Japan (final) Q4 GDP +0.1% q/q, preliminary -0.1%; annualized 0.4%, preliminary -0.4%.
Bank of Japan is considering scrapping its yield curve control program reported by Japan's JiJi
China February CPI +0.7% y/y (expected +0.3%)
Asia Session
Japan 2023 Q4 q/q GDP (final) has been revised to +0.1% from -0.1% in the preliminary read, y/y to +0.4% from -0.4%. However, the details show private consumption to be revised further lower from -0.2% to -0.3% and it suggest Japanese continue to bear the burden of negative real wage and inflationary living pressure. Capex, on the other hand, is revised significantly higher. Over the weekend, Japan's JiJi reported that the Bank of Japan is considering scrapping its yield curve control program as soon as March. USD/JPY initially dipped to 146.53 before retracing most losses to trade 0.07% lower at 146.95 with JGB yields outperforming U.S. Treasury Yields.

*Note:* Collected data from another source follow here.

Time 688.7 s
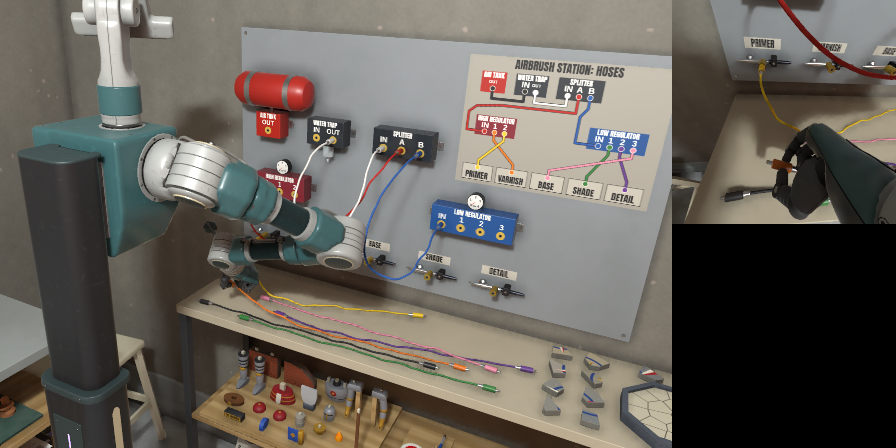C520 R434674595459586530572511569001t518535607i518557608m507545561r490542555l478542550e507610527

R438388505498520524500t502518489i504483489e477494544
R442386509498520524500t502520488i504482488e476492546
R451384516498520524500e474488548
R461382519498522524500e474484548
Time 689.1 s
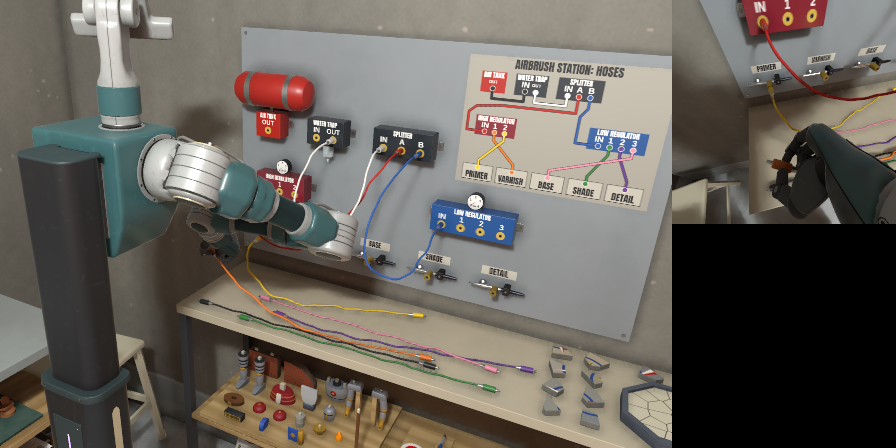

The risk sentiment is diverged between regional markets and U.S. major equity indexes. Hong Kong and Chinese equity are outperforming while Japan and U.S. major equity indexes are in the red. The latest Chinese y/y CPI came in higher at +0.7% than 0.3% expected and bring China out of deflation. The demand for food and service for the spring festival seems to be the key driver behind. AUD/USD is dragged lower by mixed sentiment and soft commodity price to trade 0.23% lower at 0.6609, NZD/USD slipped by 0.08% to 0.6170 while USD/CAD rose 0.04% on weaker oil. Else, EUR/USD is up 0.03% and GBP/USD is down 0.06%.
North American session
The USD finished little changed after initially trading lower after the February employment report. EUR/USD initially traded up above 1.0980, but settled back to opening levels near 1.0940. USD/JPY also dipped as low as 146.50 before recovering back to 147.10. USD/CAD advanced to near 1.35 after an initial dip to 1.3420 following a strong Canadian employment report.

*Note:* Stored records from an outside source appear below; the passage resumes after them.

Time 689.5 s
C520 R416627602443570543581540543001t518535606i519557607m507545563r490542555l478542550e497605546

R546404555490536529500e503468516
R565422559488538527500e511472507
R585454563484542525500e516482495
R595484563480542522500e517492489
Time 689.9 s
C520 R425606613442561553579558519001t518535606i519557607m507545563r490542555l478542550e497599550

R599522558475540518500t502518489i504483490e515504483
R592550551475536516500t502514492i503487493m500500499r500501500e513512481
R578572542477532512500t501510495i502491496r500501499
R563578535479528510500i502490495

February’s non-farm payroll increase of 275k was strong though the upside surprise was offset by 167k of net downward revisions to December and January. Other details are softer, a 0.1% rise in average hourly earnings correcting from January’s above trend 0.5% (revised from 0.6%) and a rise in unemployment to 3.9% from 3.7%. The workweek did however rebound from a weather-related dip in January, and that is positive for activity.
Canada saw a stronger than expected 40.7k increase in February employment with details on balance but not wholly positive. Unemployment nudged up to 5.8% from 5.7% while wage data showed some slowing, if not yet fully convincing. As in the U.S., the case for easing in Canada is building but there is little pressing need to act.